Search and Discovery

# Find similar documents
lsi.find_related "Dogs are great companions", 2
# => ["Dogs are loyal pets that love to play fetch", "Cats are independent..."]

# Search by keyword
lsi.search "programming", 3
# => ["Ruby is a dynamic programming language", "Python is great for..."]

Learn More

Persistence

Save and load trained classifiers with pluggable storage backends. Works with both Bayes and LSI classifiers.

File Storage

require 'classifier'

classifier = Classifier::Bayes.new('Spam', 'Ham')
classifier.train_spam "Buy now! Limited offer!"
classifier.train_ham "Meeting tomorrow at 3pm"

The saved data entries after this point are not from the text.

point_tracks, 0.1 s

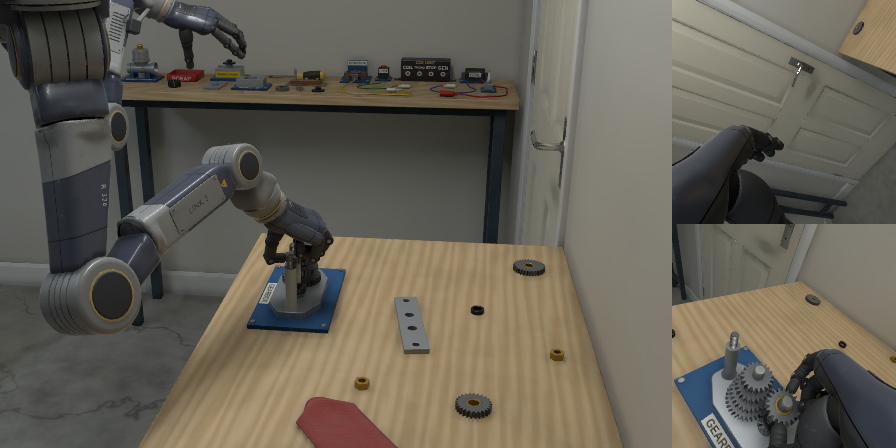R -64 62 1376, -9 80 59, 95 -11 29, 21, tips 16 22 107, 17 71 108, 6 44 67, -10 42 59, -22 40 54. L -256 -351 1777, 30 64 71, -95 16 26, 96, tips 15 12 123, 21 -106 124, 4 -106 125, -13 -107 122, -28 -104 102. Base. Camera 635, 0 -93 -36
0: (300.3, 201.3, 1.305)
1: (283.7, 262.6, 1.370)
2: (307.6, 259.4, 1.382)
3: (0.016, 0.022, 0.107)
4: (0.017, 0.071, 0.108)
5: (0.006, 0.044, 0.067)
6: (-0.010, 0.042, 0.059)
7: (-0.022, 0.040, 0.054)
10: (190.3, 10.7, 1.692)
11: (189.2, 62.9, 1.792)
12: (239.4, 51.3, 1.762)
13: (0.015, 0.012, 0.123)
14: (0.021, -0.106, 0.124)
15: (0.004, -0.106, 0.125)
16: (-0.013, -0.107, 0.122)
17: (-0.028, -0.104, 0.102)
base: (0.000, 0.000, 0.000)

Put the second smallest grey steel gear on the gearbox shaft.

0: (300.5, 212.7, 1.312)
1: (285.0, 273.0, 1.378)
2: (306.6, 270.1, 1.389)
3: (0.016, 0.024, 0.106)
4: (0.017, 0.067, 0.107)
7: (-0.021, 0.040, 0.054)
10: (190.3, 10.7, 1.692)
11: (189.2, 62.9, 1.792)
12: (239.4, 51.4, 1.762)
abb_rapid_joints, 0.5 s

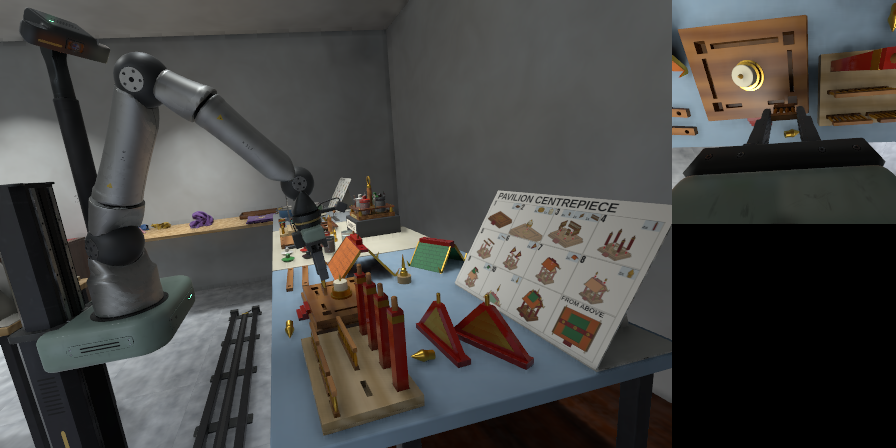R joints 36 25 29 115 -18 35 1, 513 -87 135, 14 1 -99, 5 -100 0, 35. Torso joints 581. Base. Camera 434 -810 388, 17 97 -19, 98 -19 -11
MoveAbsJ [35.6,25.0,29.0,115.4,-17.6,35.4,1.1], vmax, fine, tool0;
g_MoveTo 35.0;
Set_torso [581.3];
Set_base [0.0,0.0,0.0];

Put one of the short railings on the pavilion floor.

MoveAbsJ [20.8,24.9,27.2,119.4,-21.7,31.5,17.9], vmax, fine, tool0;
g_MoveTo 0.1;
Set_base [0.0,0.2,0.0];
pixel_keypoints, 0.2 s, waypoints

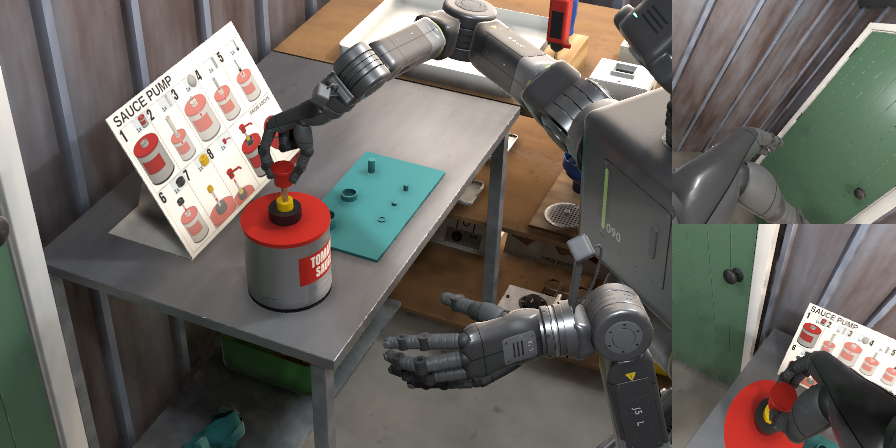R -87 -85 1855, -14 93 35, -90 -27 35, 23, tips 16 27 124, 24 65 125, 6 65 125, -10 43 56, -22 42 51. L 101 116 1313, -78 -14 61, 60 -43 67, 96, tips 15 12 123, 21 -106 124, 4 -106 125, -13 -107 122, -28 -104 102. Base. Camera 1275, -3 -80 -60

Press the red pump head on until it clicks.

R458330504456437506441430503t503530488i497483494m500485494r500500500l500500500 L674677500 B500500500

# Configure storage and save
classifier.storage = Classifier::Storage::File.new(path: "spam_filter.json")
classifier.save

# Load later
loaded = Classifier::Bayes.load(storage: classifier.storage)
loaded.classify "Claim your prize now!"
# => "Spam"

Custom Storage Backends

Create backends for Redis, PostgreSQL, S3, or any storage system:

class RedisStorage < Classifier::Storage::Base
  def initialize(redis:, key:)
    super()
    @redis, @key = redis, key
  end

  def write(data) = @redis.set(@key, data)
  def read = @redis.get(@key)
  def delete = @redis.del(@key)
  def exists? = @redis.exists?(@key)
end

# Use it
classifier.storage = RedisStorage.new(redis: Redis.new, key: "classifier:spam")
classifier.save

Learn More

Performance

Native C Extension vs Pure Ruby

The native C extension provides dramatic speedups for LSI operations, especially build_index (SVD computation):

Documents build_index Overall
5 7x faster 2.6x
10 25x faster 4.6x
15 112x faster 14.5x
20 385x faster 48.7x
Detailed benchmark (20 documents) ``` Operation Pure Ruby Native C Speedup ---------------------------------------------------------- build_index 0.5540 0.0014 384.5x classify 0.0190 0.0060 3.2x search 0.0145 0.0037 3.9x find_related 0.0098 0.0011 8.6x ---------------------------------------------------------- TOTAL 0.5973 0.0123 48.7x ```

Running Benchmarks

rake benchmark              # Run with current configuration
rake benchmark:compare      # Compare native C vs pure Ruby

Development

Setup

git clone https://github.com/cardmagic/classifier.git
cd classifier
bundle install
rake compile  # Compile native C extension

Running Tests

rake test                        # Run all tests (compiles first)
ruby -Ilib test/bayes/bayesian_test.rb  # Run specific test file

# Test with pure Ruby (no native extension)
NATIVE_VECTOR=true rake test

Console

rake console

Contributing

  1. Fork the repository
  2. Create your feature branch (git checkout -b feature/amazing-feature)
  3. Commit your changes (git commit -am 'Add amazing feature')
  4. Push to the branch (git push origin feature/amazing-feature)
  5. Open a Pull Request

Authors

License

This library is released under the GNU Lesser General Public License (LGPL) 2.1.